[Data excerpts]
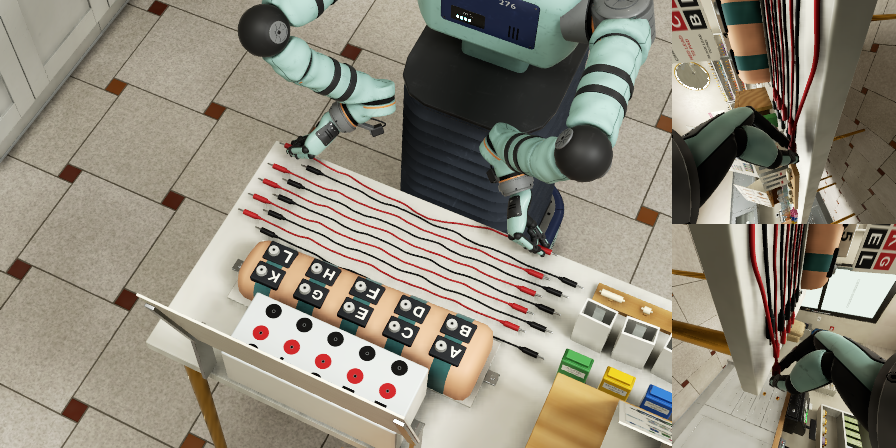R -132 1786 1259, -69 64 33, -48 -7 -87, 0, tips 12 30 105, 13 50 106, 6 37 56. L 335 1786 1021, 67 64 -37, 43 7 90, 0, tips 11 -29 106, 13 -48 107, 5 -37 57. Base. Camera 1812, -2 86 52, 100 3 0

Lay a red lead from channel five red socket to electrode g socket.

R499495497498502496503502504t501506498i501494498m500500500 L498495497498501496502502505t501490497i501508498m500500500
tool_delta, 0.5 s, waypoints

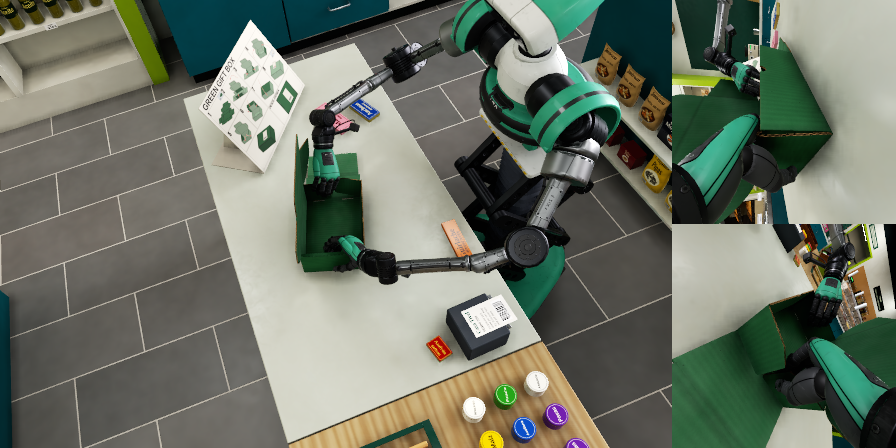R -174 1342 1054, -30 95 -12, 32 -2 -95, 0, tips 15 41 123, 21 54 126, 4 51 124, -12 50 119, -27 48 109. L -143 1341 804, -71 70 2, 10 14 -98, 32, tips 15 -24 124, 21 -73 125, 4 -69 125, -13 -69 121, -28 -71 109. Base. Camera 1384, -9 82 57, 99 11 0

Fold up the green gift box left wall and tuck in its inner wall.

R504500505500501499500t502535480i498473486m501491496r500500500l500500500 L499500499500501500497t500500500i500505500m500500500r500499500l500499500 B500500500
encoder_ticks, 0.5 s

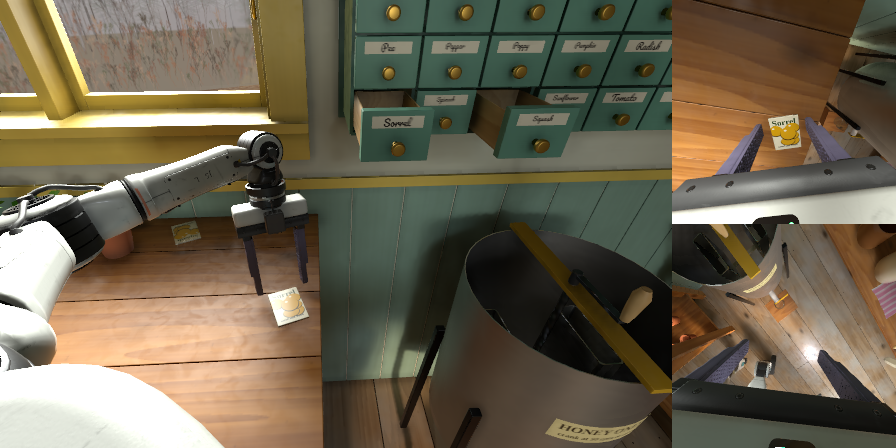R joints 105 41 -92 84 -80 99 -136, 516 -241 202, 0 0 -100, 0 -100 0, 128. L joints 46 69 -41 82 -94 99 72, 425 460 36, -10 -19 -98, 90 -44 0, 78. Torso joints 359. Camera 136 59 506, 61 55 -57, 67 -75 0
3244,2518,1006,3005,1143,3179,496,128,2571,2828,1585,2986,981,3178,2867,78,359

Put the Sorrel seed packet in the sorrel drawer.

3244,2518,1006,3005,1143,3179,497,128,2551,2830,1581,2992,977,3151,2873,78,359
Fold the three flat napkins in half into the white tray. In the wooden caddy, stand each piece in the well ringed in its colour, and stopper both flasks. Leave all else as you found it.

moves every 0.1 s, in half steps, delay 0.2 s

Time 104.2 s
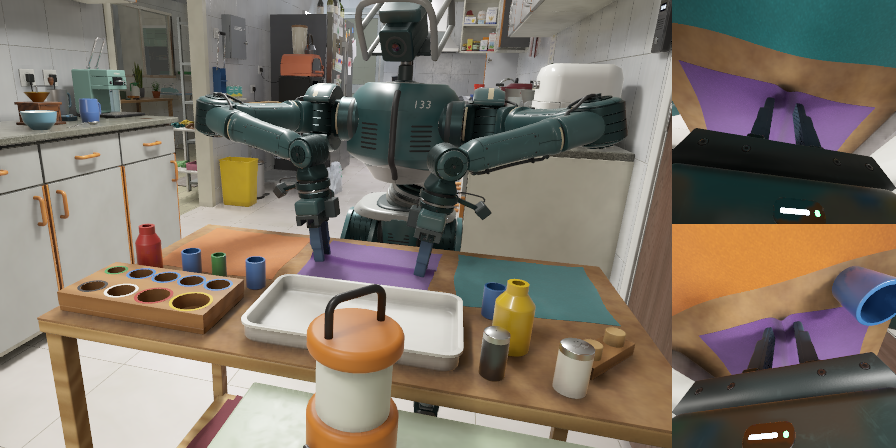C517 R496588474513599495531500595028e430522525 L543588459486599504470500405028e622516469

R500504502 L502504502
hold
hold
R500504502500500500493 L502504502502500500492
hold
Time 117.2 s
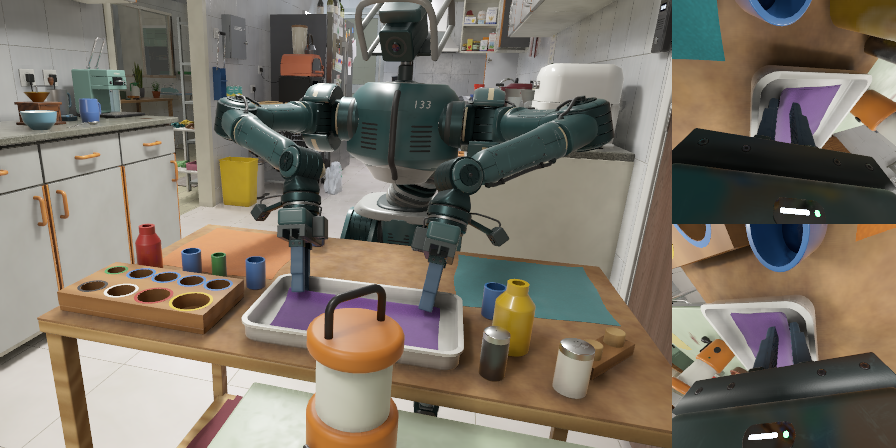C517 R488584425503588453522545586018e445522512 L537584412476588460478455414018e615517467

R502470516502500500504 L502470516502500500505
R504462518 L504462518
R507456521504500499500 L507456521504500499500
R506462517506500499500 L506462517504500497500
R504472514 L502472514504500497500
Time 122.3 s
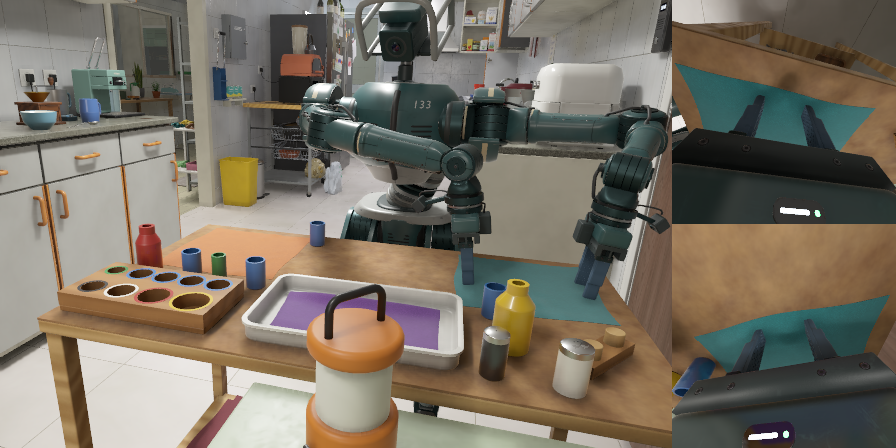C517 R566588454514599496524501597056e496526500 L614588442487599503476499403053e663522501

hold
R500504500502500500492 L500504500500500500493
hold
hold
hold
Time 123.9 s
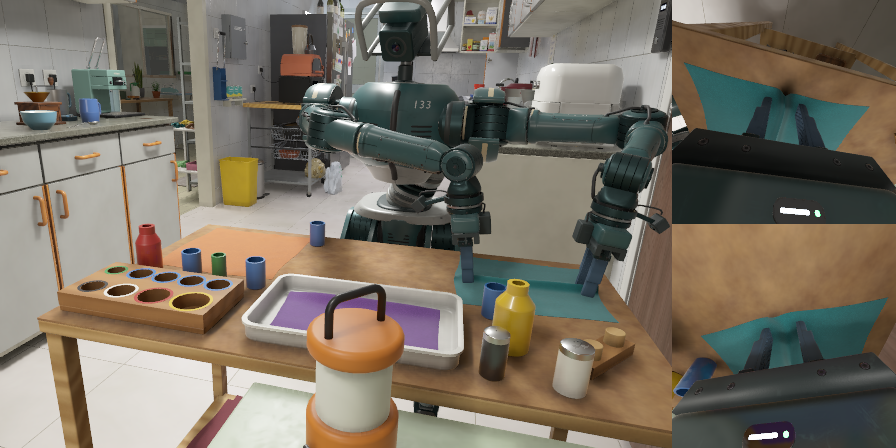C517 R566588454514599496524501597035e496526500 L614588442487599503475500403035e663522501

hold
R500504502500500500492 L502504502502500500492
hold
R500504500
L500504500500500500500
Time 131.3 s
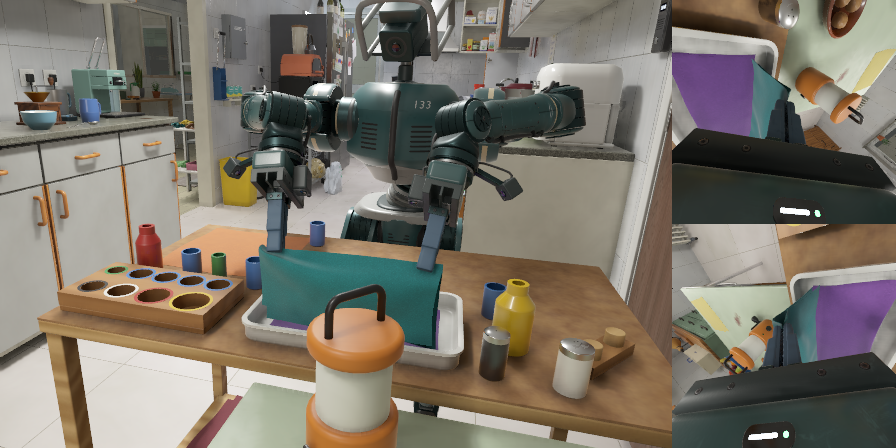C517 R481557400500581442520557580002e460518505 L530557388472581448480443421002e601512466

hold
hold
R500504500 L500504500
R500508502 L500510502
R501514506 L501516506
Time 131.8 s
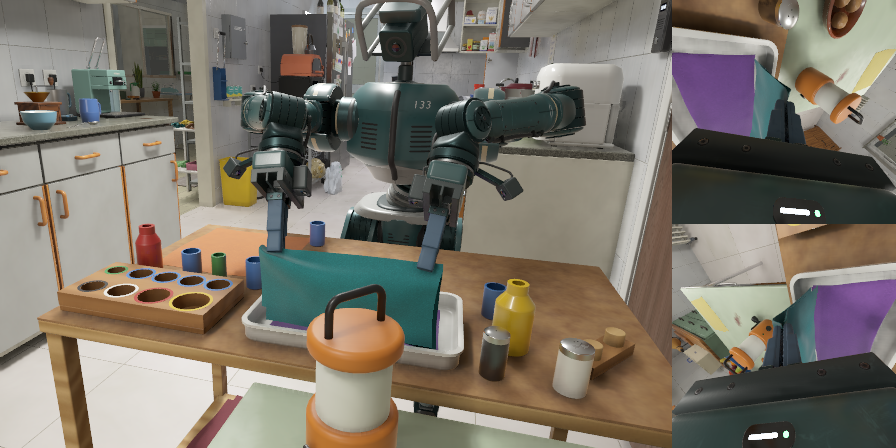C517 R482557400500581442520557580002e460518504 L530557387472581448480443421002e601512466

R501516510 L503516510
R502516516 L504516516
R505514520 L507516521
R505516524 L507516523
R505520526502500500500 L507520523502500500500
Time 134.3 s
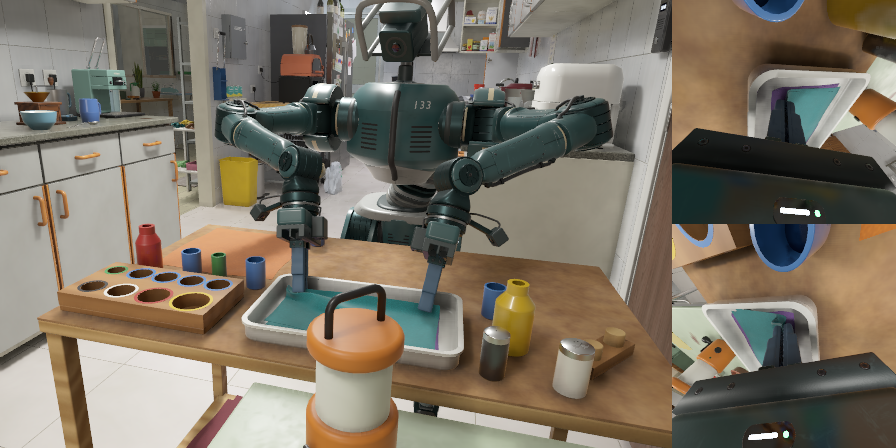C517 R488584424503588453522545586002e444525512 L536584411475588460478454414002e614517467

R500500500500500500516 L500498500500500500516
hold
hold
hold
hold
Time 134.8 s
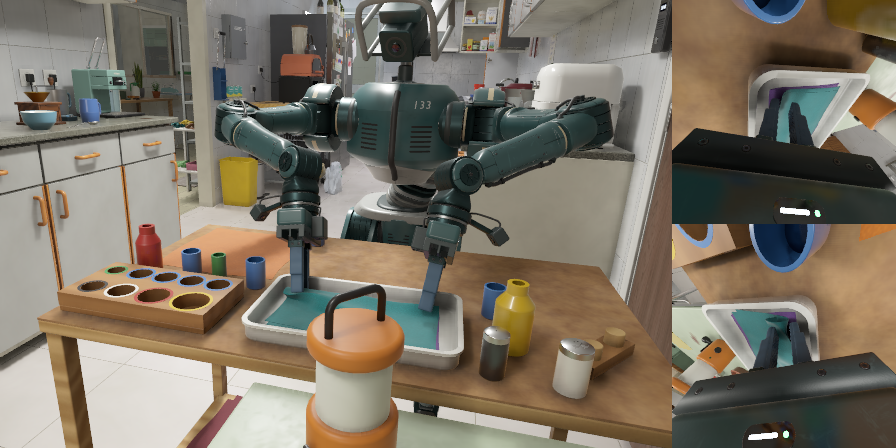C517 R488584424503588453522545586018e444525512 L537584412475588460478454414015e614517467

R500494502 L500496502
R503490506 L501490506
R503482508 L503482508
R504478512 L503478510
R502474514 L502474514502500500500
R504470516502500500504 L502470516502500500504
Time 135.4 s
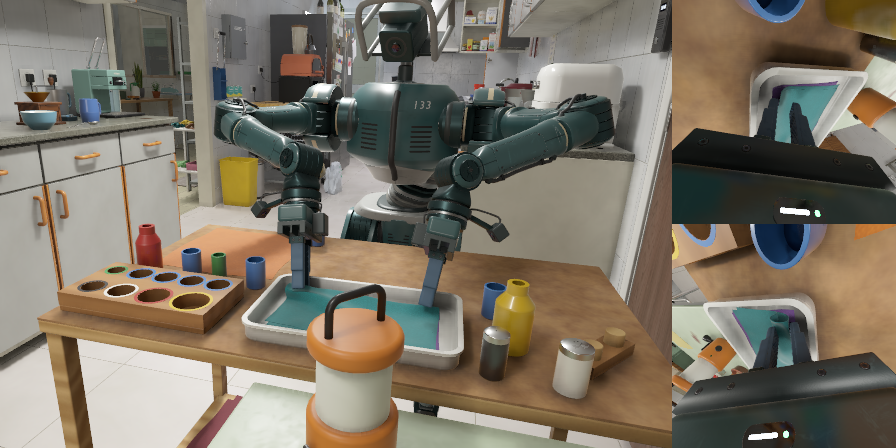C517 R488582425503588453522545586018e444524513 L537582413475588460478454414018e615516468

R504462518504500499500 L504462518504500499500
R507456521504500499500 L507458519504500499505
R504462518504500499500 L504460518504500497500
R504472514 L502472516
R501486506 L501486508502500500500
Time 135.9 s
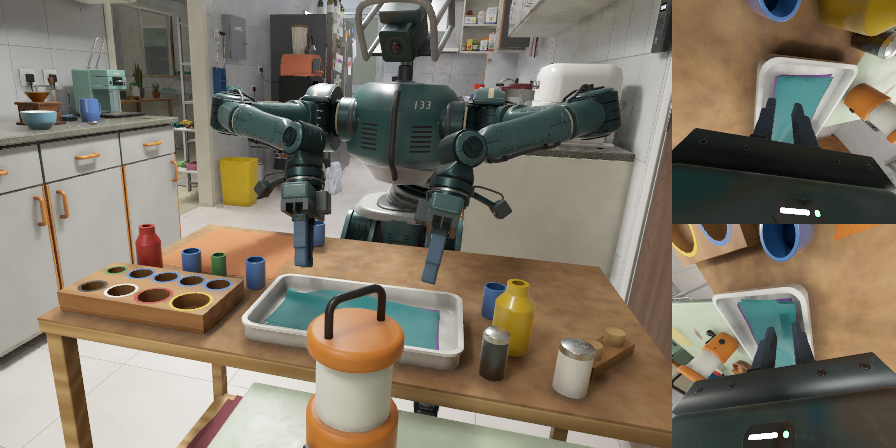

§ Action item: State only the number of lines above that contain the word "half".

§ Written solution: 2